Through speech and writing, some of our most sensitive information is produced and transferred over to the companies whose services we use. When we were considering which NLP products to build, there was a layer of privacy that we’d have to integrate which simply did not exist in the market. To use privacy solutions, either companies needed to transfer their users’ data to a third party, use sub-par open-source solutions which just don’t cut it for properly protecting user privacy, or build a solution in-house with very little expertise in privacy. So, we decided to focus on creating the best products possible for developers and AI teams who need to have the outputs of privacy enhancing technologies easily work for their needs.
Why is privacy-preserving AI important?
Roughly 80 percent of information produced is unstructured and AI is the only way to make sense of all of that data. It can be used for good, like helping detect falls for an elderly population, or for bad, like profiling and tracking individuals of underrepresented populations. Ensuring that privacy is built into the software we create makes it much more difficult for AI to be used in a detrimental way.
How is privacy a competitive advantage?
There are many reasons, but here are just a few:
- More and more users care about privacy and, as consumers become more educated, this concern is growing: 70 percent of consumers are concerned about the privacy of their data.
- It’s much easier to do business with other businesses if you have proper data protection and data privacy protocols and technologies in place.
- When you have built your products in a privacy-preserving way, you are keeping better track of where the points of vulnerability are in your service and, especially through data minimization, you’re getting rid of the data you don’t need and would get you into trouble when a cyberattack happens.
Could you discuss the importance of training data privacy and why it is susceptible to reverse engineering?

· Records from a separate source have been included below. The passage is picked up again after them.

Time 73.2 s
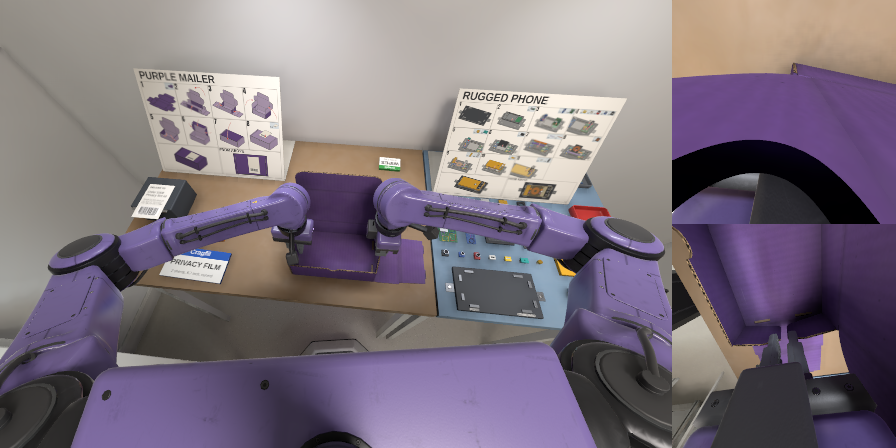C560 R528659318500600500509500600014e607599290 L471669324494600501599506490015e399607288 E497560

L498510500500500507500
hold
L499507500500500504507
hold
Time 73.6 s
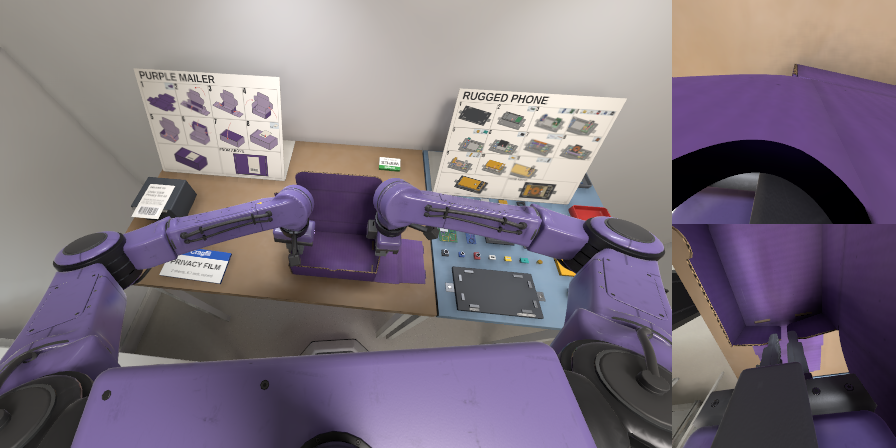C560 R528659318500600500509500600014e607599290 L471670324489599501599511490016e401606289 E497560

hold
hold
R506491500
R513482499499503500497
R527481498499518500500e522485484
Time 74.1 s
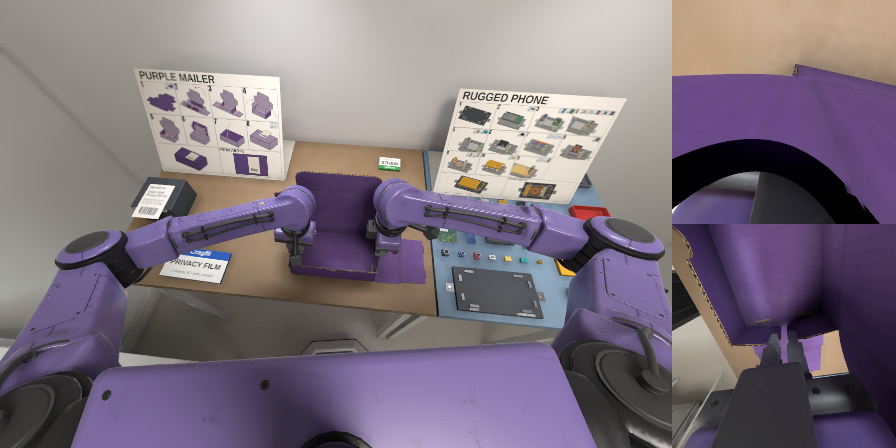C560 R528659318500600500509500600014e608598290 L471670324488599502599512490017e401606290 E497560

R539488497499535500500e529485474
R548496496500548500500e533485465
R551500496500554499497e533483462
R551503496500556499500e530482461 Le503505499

This is a great question and there needs to be so much more education on this. Simplistically, machine learning models memorize information. The bigger the models, the more they memorize corner cases. What this means is that the information those models were trained on can be spewed out in production. This has been shown in several research papers, including The Secret Sharer: Evaluating and Testing Unintended Memorization in Neural Networks and Extracting Training Data from Large Language Models.

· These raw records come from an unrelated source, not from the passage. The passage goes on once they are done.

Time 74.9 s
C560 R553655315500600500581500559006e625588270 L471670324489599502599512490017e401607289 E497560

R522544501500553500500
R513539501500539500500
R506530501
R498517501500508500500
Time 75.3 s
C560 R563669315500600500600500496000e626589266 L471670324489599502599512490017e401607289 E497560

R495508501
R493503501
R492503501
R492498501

It has also been shown that personal information can be extracted from word embeddings and, for those with any doubts about this being a real problem, there was also a scandal this year when a Korean love bot was writing out user details in chats with other users.
What are your views on federated learning and user privacy?

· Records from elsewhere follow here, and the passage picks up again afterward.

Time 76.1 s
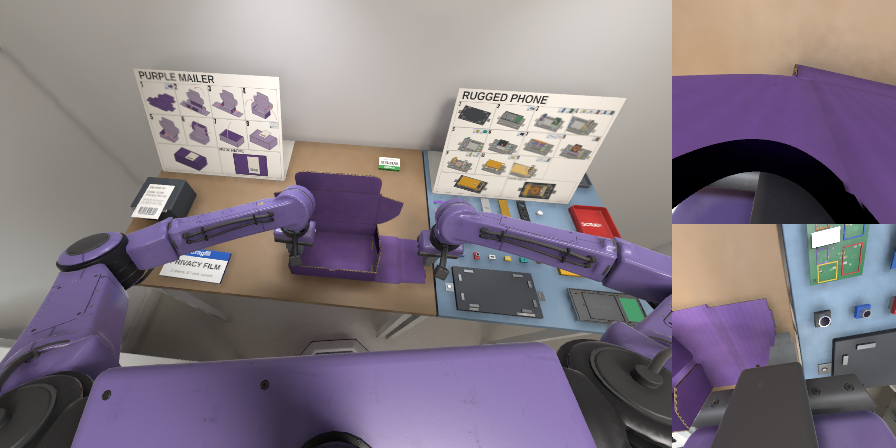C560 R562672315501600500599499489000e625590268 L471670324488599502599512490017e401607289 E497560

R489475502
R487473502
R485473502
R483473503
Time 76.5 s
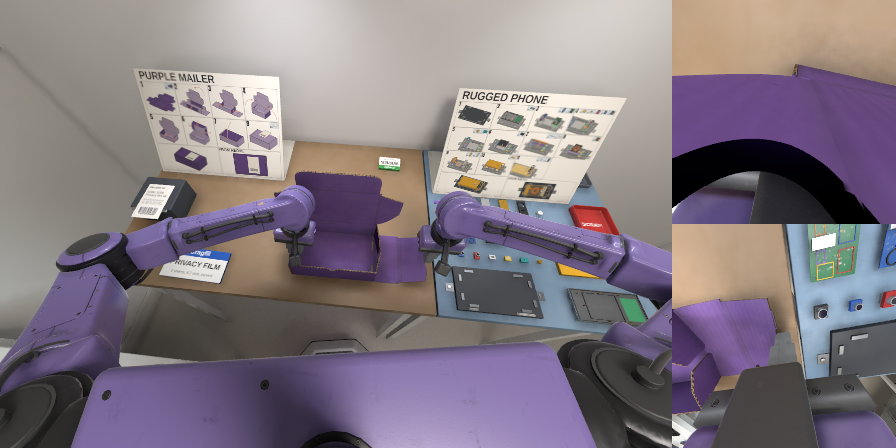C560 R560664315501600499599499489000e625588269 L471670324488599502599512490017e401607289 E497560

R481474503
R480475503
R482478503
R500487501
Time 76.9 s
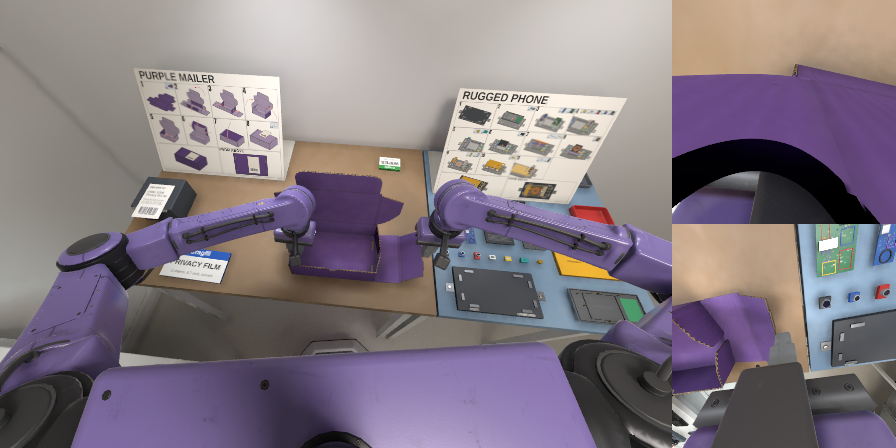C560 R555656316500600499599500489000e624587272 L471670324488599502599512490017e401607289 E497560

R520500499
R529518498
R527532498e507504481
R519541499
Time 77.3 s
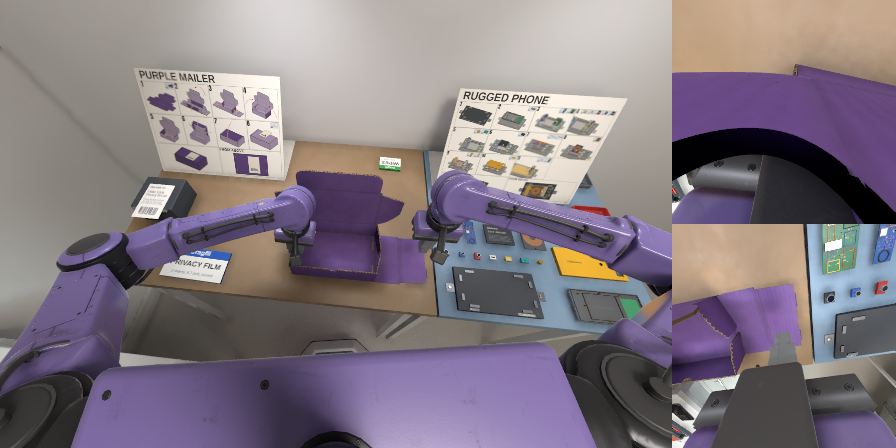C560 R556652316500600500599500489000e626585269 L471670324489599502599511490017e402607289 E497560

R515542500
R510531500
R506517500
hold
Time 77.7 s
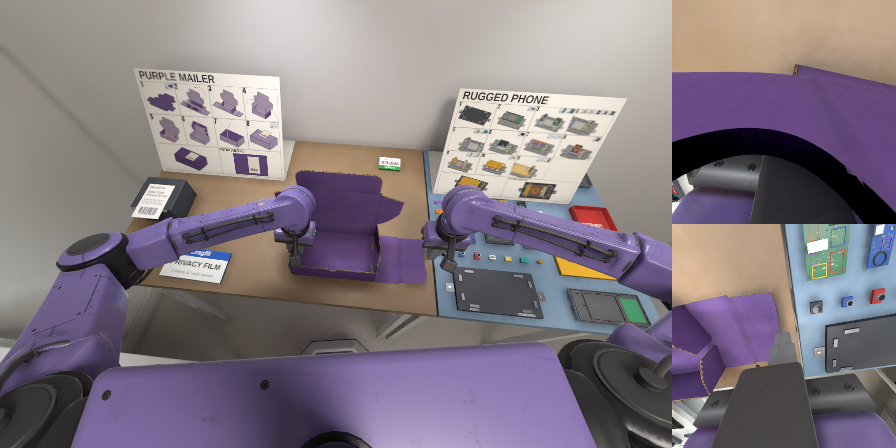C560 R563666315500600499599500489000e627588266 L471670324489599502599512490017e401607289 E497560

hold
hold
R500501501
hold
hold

Federated learning is a great step when the use case allows. However, it’s still possible to extract information about a user’s inputs from the weight updates sent over to the cloud from a particular users’ device, so it’s important to combine federated learning with other privacy enhancing technologies (differential privacy and homomorphic encryption/secure multiparty computation). Each privacy enhancing technology has to be chosen according to the use case – none can be used as a hammer to solve all problems. We go over the decision tree here. One big gain is that you never send your raw data outside of your device. One big drawback is that if you need data in order to debug a system or see if it’s being trained properly, it becomes much more difficult to obtain. Federated learning is a great start with plenty of unsolved problems that research and industry are both working on.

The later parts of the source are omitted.